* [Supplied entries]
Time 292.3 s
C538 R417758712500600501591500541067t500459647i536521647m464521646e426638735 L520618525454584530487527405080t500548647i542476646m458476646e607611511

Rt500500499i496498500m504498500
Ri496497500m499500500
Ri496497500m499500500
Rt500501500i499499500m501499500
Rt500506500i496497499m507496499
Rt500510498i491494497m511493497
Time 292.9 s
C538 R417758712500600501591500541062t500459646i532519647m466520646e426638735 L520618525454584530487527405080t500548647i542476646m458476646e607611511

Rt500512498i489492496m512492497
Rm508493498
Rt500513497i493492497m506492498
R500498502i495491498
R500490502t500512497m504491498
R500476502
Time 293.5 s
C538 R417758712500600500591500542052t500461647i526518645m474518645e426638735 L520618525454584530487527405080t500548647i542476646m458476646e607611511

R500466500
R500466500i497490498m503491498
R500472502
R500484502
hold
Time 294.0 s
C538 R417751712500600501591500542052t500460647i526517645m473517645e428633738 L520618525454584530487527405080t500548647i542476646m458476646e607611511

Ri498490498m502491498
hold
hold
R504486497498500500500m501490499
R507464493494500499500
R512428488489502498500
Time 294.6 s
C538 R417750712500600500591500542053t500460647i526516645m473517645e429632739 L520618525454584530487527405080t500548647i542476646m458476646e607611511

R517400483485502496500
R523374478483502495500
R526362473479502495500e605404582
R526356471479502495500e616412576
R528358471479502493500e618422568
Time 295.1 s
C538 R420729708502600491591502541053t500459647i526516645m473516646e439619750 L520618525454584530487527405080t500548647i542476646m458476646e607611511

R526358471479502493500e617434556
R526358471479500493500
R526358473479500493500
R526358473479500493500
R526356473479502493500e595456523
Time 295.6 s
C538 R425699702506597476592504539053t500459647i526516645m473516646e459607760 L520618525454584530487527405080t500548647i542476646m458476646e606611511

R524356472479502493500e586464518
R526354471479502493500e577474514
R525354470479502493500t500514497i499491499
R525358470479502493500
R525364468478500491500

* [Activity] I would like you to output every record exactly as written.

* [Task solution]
Time 292.3 s
C538 R417758712500600501591500541067t500459647i536521647m464521646e426638735 L520618525454584530487527405080t500548647i542476646m458476646e607611511

Rt500500499i496498500m504498500
Ri496497500m499500500
Ri496497500m499500500
Rt500501500i499499500m501499500
Rt500506500i496497499m507496499
Rt500510498i491494497m511493497
Time 292.9 s
C538 R417758712500600501591500541062t500459646i532519647m466520646e426638735 L520618525454584530487527405080t500548647i542476646m458476646e607611511

Rt500512498i489492496m512492497
Rm508493498
Rt500513497i493492497m506492498
R500498502i495491498
R500490502t500512497m504491498
R500476502
Time 293.5 s
C538 R417758712500600500591500542052t500461647i526518645m474518645e426638735 L520618525454584530487527405080t500548647i542476646m458476646e607611511

R500466500
R500466500i497490498m503491498
R500472502
R500484502
hold
Time 294.0 s
C538 R417751712500600501591500542052t500460647i526517645m473517645e428633738 L520618525454584530487527405080t500548647i542476646m458476646e607611511

Ri498490498m502491498
hold
hold
R504486497498500500500m501490499
R507464493494500499500
R512428488489502498500
Time 294.6 s
C538 R417750712500600500591500542053t500460647i526516645m473517645e429632739 L520618525454584530487527405080t500548647i542476646m458476646e607611511

R517400483485502496500
R523374478483502495500
R526362473479502495500e605404582
R526356471479502495500e616412576
R528358471479502493500e618422568
Time 295.1 s
C538 R420729708502600491591502541053t500459647i526516645m473516646e439619750 L520618525454584530487527405080t500548647i542476646m458476646e607611511

R526358471479502493500e617434556
R526358471479500493500
R526358473479500493500
R526358473479500493500
R526356473479502493500e595456523
Time 295.6 s
C538 R425699702506597476592504539053t500459647i526516645m473516646e459607760 L520618525454584530487527405080t500548647i542476646m458476646e606611511

R524356472479502493500e586464518
R526354471479502493500e577474514
R525354470479502493500t500514497i499491499
R525358470479502493500
R525364468478500491500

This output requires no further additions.